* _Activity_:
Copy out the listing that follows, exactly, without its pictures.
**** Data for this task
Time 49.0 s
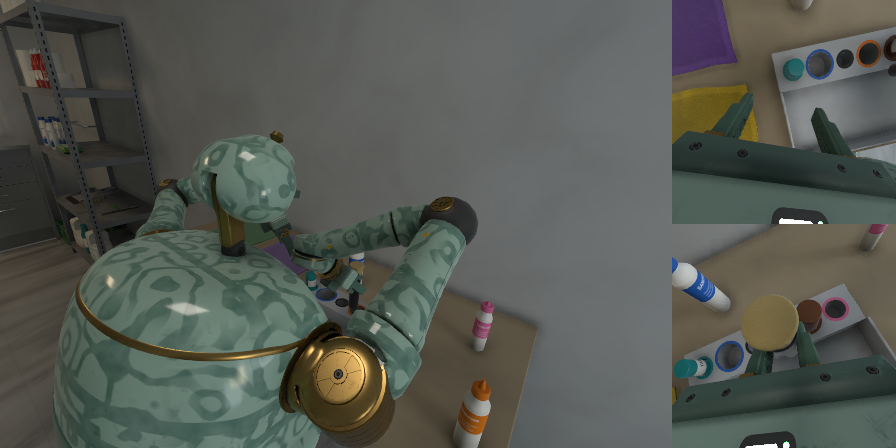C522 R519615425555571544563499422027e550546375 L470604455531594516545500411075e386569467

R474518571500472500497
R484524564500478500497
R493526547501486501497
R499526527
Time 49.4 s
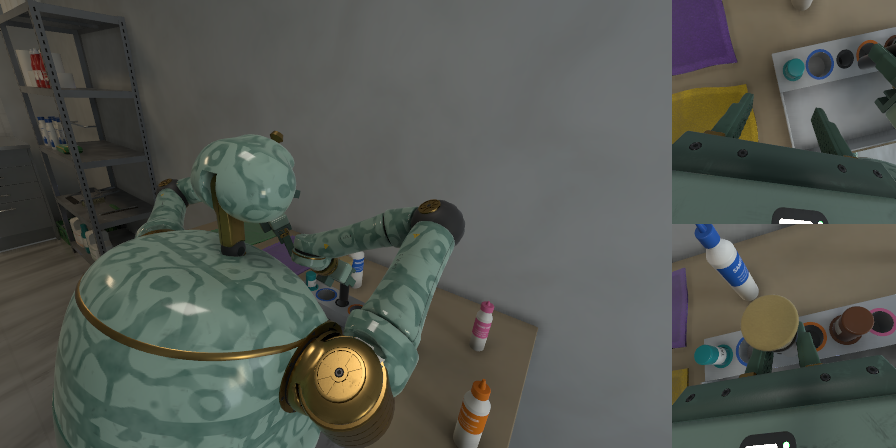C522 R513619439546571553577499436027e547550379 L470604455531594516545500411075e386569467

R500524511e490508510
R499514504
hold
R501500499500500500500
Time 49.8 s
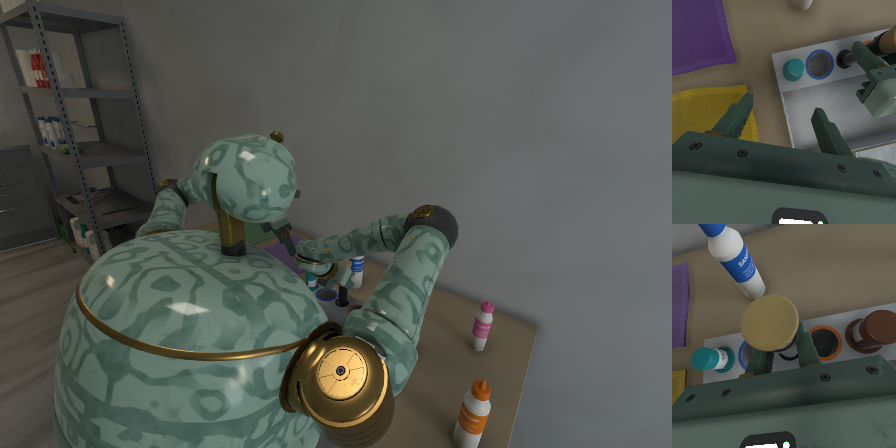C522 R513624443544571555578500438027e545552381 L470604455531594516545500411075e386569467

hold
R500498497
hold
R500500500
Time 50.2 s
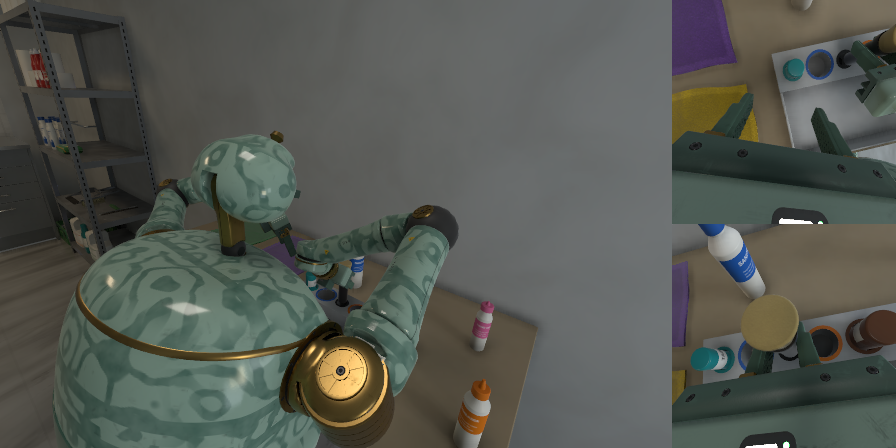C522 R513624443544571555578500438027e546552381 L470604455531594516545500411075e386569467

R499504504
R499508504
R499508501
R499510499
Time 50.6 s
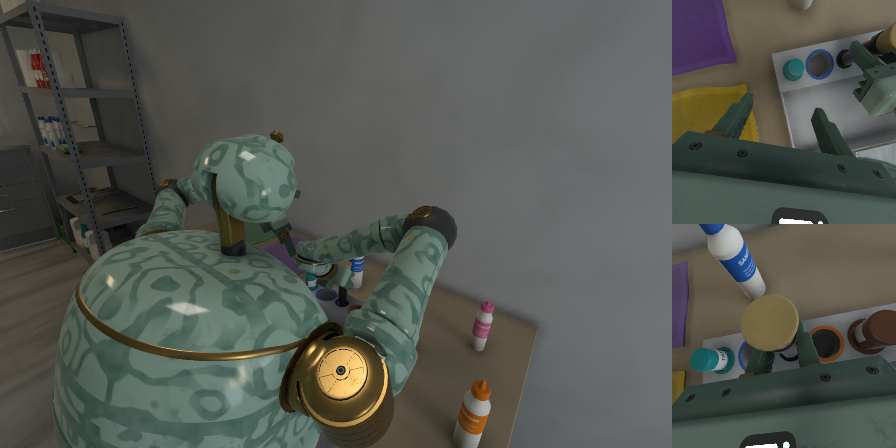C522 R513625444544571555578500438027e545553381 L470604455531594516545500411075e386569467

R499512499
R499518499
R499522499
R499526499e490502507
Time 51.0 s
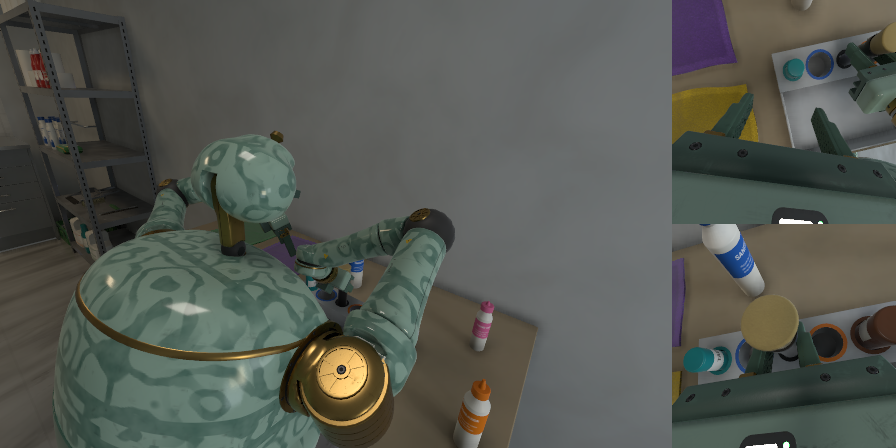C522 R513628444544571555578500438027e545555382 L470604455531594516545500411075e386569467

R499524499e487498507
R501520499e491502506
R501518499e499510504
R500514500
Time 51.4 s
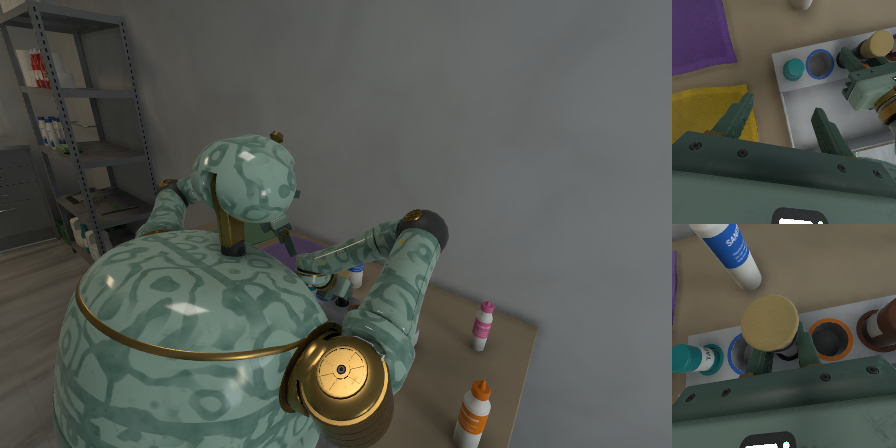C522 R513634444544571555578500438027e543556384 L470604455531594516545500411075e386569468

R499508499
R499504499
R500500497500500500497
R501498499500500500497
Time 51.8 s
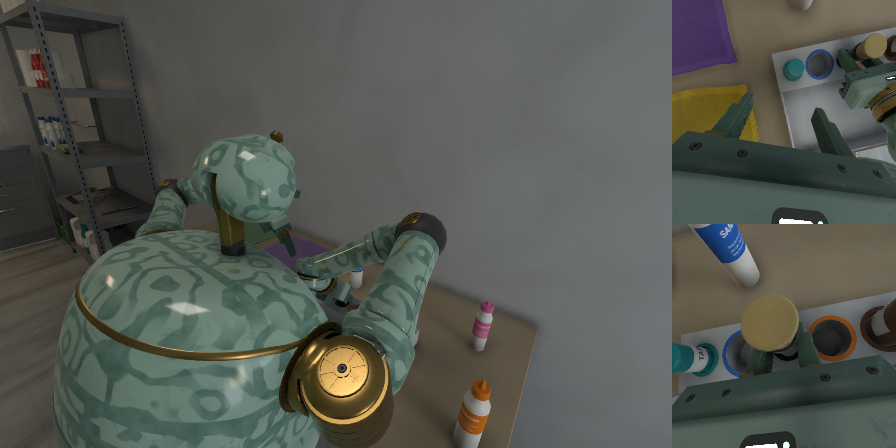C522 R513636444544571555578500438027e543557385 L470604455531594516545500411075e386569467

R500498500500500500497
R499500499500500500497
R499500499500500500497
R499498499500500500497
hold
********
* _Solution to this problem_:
Time 49.0 s
C522 R519615425555571544563499422027e550546375 L470604455531594516545500411075e386569467

R474518571500472500497
R484524564500478500497
R493526547501486501497
R499526527
Time 49.4 s
C522 R513619439546571553577499436027e547550379 L470604455531594516545500411075e386569467

R500524511e490508510
R499514504
hold
R501500499500500500500
Time 49.8 s
C522 R513624443544571555578500438027e545552381 L470604455531594516545500411075e386569467

hold
R500498497
hold
R500500500
Time 50.2 s
C522 R513624443544571555578500438027e546552381 L470604455531594516545500411075e386569467

R499504504
R499508504
R499508501
R499510499
Time 50.6 s
C522 R513625444544571555578500438027e545553381 L470604455531594516545500411075e386569467

R499512499
R499518499
R499522499
R499526499e490502507
Time 51.0 s
C522 R513628444544571555578500438027e545555382 L470604455531594516545500411075e386569467

R499524499e487498507
R501520499e491502506
R501518499e499510504
R500514500
Time 51.4 s
C522 R513634444544571555578500438027e543556384 L470604455531594516545500411075e386569468

R499508499
R499504499
R500500497500500500497
R501498499500500500497
Time 51.8 s
C522 R513636444544571555578500438027e543557385 L470604455531594516545500411075e386569467

R500498500500500500497
R499500499500500500497
R499500499500500500497
R499498499500500500497
hold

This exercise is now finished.